LAWS(P&H)-1997-12-83

KITAB SINGH Vs. STATE OF HARYANA

Decided On December 08, 1997
KITAB SINGH Appellant
V/S
STATE OF HARYANA Respondents

JUDGEMENT

(1.) ACCORDING to the prosecution, on 29.8.1997, A.S.I. Prithvi Singh was present near Tramara bridge Sonali Road Panipat alongwith constable Parmod Kumar and other police personnel. The accused was sighted by them going on the Kacha road. Seeing the policemen stationed there, he tried to go back. A.S.I. Prithvi Singh became suspicious about his movements. He caught hold of him. The accused disclosed his name as Kitab Singh son of Mange Ram Balmiki, R/o Nizdghane Baba Ki Kutiya, Vikas Nagar, Panipat falling in PS Chandani Bagh, Panipat. He told Prithvi Singh that he was carrying a cotton bag. Prithvi Singh told him that he was suspecting the cotton bag as containing contraband and therefore, he would like to search it and if he so wishes, it could be searched in the presence of a gazetted officer or a magistrate. The accused, thereupon replied that he would like to be searched by a gazetted officer. He made statement to this effect before the A.S.I. Prithvi Singh. A wireless message was flashed to DSP City Panipat, who reached the spot and directed ASI, Prithvi Singh to carry out the search. On search, the cotton bag was found to be containing Charas weighing about 450 grams in a green-coloured polythene bag.

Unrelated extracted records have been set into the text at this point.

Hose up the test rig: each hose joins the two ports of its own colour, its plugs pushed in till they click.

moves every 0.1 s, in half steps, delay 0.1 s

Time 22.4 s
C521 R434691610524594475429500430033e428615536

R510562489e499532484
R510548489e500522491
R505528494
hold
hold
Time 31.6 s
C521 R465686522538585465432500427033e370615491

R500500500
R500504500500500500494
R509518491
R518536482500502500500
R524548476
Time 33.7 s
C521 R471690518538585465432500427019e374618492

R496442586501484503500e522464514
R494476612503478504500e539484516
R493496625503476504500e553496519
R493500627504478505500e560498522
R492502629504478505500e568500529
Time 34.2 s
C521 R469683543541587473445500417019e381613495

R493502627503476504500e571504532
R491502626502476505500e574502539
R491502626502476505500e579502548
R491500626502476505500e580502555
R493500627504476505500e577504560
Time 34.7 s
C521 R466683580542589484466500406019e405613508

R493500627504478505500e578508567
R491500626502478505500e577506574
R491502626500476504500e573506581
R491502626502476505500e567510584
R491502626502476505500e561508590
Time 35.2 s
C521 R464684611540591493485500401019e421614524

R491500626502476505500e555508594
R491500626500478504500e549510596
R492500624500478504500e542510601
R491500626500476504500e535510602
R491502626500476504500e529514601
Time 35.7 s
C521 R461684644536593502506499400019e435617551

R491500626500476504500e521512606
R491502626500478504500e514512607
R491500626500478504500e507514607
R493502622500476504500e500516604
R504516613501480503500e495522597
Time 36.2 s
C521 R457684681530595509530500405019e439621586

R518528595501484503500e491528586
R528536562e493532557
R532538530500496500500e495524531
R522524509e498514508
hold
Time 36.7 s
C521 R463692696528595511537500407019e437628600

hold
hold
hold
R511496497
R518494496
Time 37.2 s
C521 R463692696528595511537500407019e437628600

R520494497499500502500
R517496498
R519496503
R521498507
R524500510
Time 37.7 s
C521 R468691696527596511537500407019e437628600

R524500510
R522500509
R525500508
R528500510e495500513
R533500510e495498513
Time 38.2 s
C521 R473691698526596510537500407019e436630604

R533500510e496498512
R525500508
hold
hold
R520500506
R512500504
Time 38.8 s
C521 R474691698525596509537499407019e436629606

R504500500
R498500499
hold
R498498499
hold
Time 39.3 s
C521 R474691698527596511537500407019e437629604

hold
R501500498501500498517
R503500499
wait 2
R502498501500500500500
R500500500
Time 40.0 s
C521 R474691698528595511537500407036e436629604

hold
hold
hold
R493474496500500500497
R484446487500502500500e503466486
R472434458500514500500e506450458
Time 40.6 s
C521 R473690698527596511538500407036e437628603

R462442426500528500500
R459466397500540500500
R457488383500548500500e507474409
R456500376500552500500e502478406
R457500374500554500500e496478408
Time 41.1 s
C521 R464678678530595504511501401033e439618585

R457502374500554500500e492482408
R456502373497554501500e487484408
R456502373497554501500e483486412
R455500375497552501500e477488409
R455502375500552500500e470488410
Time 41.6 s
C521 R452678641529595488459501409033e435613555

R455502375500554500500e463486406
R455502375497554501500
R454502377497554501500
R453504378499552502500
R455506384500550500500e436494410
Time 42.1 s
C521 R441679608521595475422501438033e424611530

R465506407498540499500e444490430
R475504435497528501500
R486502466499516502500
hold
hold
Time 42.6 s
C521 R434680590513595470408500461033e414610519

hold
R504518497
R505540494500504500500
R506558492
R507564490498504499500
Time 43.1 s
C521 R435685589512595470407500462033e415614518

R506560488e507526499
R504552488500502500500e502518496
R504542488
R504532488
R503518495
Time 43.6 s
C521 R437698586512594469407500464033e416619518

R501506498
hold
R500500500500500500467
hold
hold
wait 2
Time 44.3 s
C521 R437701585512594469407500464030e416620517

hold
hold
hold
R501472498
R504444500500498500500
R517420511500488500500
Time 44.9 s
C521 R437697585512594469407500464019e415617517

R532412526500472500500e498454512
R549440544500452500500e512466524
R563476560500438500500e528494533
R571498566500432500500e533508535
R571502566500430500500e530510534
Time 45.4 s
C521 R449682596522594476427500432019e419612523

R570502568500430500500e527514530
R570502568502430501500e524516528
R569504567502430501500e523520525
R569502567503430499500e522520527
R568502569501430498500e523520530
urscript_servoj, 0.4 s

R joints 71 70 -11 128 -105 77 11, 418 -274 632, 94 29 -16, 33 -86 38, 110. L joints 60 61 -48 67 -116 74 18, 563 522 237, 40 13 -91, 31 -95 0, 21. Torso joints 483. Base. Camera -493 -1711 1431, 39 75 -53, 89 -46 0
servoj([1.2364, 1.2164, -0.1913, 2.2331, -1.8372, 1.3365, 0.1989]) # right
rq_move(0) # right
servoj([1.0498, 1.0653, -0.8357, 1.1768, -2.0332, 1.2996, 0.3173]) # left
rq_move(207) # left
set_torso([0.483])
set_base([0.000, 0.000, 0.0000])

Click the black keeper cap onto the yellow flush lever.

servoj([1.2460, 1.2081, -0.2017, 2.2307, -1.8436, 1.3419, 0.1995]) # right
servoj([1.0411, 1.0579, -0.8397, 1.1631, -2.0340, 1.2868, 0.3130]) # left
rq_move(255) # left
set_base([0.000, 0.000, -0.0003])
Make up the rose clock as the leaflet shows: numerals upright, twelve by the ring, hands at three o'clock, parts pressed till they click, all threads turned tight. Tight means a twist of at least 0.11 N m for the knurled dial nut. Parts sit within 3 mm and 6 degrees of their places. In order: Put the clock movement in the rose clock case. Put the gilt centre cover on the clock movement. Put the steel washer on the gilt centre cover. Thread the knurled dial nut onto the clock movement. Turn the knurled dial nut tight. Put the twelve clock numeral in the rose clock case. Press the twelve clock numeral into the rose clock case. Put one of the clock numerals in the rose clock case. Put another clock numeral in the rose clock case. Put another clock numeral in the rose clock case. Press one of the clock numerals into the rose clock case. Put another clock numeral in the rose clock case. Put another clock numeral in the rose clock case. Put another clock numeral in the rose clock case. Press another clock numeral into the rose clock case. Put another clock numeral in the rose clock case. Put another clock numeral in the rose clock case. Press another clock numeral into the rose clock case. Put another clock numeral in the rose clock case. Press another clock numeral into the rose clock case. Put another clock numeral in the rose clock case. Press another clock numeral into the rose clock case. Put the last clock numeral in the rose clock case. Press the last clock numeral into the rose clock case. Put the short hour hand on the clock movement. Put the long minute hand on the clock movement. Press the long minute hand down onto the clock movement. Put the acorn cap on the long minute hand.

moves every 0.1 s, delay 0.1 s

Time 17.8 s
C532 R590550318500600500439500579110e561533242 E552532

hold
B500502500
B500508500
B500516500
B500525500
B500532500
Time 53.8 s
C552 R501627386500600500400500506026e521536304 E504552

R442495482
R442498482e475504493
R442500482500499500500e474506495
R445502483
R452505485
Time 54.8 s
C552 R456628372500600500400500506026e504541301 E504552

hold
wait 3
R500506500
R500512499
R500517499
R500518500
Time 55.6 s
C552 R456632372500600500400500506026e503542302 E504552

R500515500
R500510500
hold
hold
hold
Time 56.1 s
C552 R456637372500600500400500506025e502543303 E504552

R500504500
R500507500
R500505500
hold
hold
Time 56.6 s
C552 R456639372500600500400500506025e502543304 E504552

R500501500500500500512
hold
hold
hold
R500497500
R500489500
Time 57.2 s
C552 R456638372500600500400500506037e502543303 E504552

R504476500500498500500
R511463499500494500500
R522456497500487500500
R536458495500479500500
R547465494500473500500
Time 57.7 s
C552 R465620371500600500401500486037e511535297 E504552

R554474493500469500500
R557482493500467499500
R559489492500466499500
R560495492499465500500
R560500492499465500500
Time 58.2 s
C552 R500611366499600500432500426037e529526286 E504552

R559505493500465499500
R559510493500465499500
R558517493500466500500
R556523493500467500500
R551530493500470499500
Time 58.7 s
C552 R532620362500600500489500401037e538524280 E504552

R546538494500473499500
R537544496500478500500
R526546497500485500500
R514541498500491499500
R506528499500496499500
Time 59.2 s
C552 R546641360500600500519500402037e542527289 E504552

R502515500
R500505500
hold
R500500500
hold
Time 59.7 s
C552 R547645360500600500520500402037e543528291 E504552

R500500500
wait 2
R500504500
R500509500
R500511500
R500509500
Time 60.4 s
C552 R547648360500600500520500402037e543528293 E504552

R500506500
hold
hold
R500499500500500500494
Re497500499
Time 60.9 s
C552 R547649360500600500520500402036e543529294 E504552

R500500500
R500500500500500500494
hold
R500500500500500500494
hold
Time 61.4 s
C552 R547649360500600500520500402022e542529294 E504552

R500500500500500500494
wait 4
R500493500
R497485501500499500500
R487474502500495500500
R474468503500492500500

(2.) IT has been submitted by learned counsel for the petitioner that there has not been strict compliance with the provisions of Section 50 of the Narcotic Drugs and Psychotropic Substances Act, 1985 inasmuch as A.S.I. Prithvi Singh did not send for a Magistrate or a gazetted officer of some other Department, if he were really so earnest. He should not have sent for D.S.P., who is none else, but one from the police force. It has been submitted by the learned counsel that the object of the Legislature while enacting Section 50 of the NDPS Act was to give assurance to the accused that there will not be any false implication, and that assurance was a must when the Legislature provided 10 years, imprisonment and fine up to Rs. One lakh in the minimum, for these offences. It has also been submitted that when the Legislature intends that a particular thing should be done in a particular manner, it has to be done in that manner and in no other whatsoever. Further that the recovery has not been witnessed by any independent witness. It has been witnessed only by A.S.I. Prithvi Singh and the D.S.P. City Panipat. It has been further submitted that things would have been different if the recovery had been witnessed by some independent witnesses. In this case, thus, it is open to debate whether there has been compliance with the provisions of Section 50 of the NDPS Act in the spirit in which the Legislature intended that it should be complied with or whether the compliance was only a ritual and a formality.